Mason Ferlic is poised for excellence.
Leading up to his Olympic debut, Ferlic found himself unsponsored, yet undeterred. “I decided I was going to bet on myself. I knew I was going to make this Olympic team and my value is going to be way more after I’m ‘Mason Ferlic the Olympian,’ rather than ‘Mason Ferlic the Olympic hopeful.’”
And right he was.
Ferlic came away from 2021 with his first Olympic team under his belt and a shiny new sponsorship from Adidas. While his speed on the track is nothing short of impressive, Ferlic’s career off the track drops jaws as well.
An alumnus of the University of Michigan, Ferlic continued his career at the school as a part-time research assistant while he was injured during his first year of professional running. He is now pursuing his doctoral degree at the University of Michigan in Statistics.
“I was living with two friends at the time who were starting their young professional careers. I got injured and would watch them leave at 9am and come back at 5pm and would wonder, “what did I do?”. If my only goal is to produce track results and work out and get fit, it’s pretty hard not to feel like you’re kind of worthless. So I found a research lab on campus and started doing part-time work, and all of a sudden running got better,” says Ferlic.
Ferlic, like an increasing number of professional runners, is of the camp that being a well-rounded individual will not, in fact, destroy your running career.
“There’s a stigma in the sport that if you want to be the best athlete it requires 100 percent dedication. I push back against that,” says Ferlic. “I believe that the last 10 percent is the hardest, but if you’re willing to accept that 90 percent is enough, you can get a lot done with that.”
In the wake of the outbreak of COVID-19 and the cancellation of the 2020 Olympics, Ferlic decided to pursue his PhD in Statistics at the University of Michigan while continuing to train for the 2021 games.
“If you’re a person that enjoys having multiple passions or simultaneous trajectories, they can actually complement each other. I describe it as a pendulum that swings back and forth. In times when I need to really focus on track, that’s where my mind is at and that's the focus. The way our season works, in the fall there aren’t many races on my calendar, so it can take a bit of a back seat and I can focus on school or work,” Ferlic explains.
It’s in this balance, the brief moment the pendulum spends at center, that Ferlic challenges the status quo.

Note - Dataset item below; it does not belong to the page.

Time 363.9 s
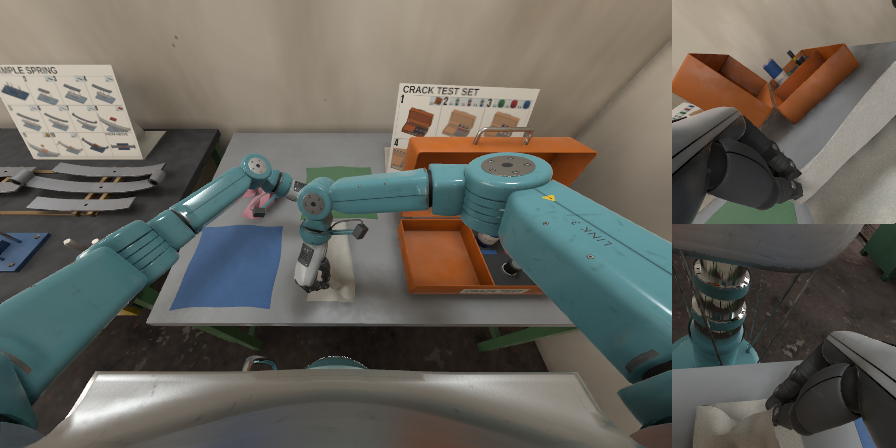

“It’s about taking your mind off the immediacy of training. It’s a long process and rushing it doesn’t accomplish anything. The best thing you can do is have a distraction outside of it and let the training and fitness come to you and not try to be overly prepared,” Ferlic quips.
The pendulum swung, and the fitness certainly came. Ferlic ran personal bests in the 1500m (3:35.45), the one mile (3:58.05), the 5K (13:24.94), and his specialty, the 3000m steeplechase (8:18.49) all in the spring of 2021.

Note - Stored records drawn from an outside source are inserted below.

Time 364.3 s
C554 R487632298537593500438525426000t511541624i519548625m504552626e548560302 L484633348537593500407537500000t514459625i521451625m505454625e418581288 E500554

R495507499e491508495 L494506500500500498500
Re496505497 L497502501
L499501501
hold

“I came out of 2020 being sneaky fit because I wasn’t thinking too much about it but was still getting the work done. The academic calendar ended in April so I had about two month of dedicated time to set up for the Olympic trials.”
How does one even begin to balance doctoral study and Olympic-level training? During the off-season in the fall, Ferlic’s pendulum swings into laser-focused study.

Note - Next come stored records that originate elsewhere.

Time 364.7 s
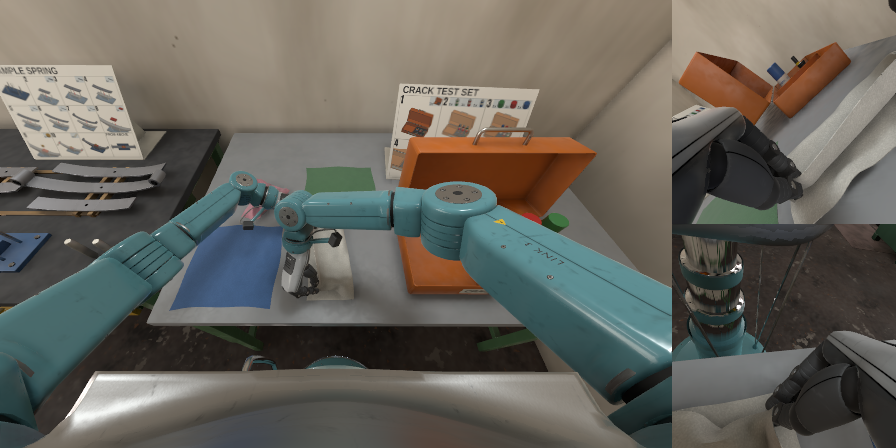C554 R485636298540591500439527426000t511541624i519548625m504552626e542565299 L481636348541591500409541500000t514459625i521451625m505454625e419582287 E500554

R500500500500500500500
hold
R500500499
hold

“It’s tough. It’s not easy. That’s the answer,” says Ferlic. “My day is going on a run from 9am to 11am, do 16 miles, shovel down some pancakes, then hop on the laptop and work from 12pm to 10pm.”
Thankfully, this is Ferlic’s last semester of coursework as he’ll welcome a semester of research this spring, allowing him more time to focus on his next goal – qualifying for the World Championships.
“Knowing I can get in the same type of shape as at the Olympics, I can still have those big goals to make the finals for Worlds and to run fast,” says Ferlic. “So much of the preparation for the Olympics was focused on placing to make the team. [For Worlds] I can take some risks and see how fast I can run.”
Reaching for lofty goals is always easier in good company, and Ferlic has plenty.
“I’m leaning into this Adidas group we have in Ann Arbor,” says Ferlic of the Very Nice Track Club, made up of Ferlic, Hobbs Kessler, Nick Willis, and many others.
[You can follow along with the guys at their YouTube channel:
As Ferlic looks to the World Athletics Championships in July, he reflects on what keeps him motivated.
“Making an Olympic team and knowing the process going into it and knowing I’m one of the best steeplers in the country, that makes me hungry. Let’s do it again, and do it better,” says Ferlic.
And so again the pendulum swings, Ferlic finds his balance, and prepares to reach for excellence again.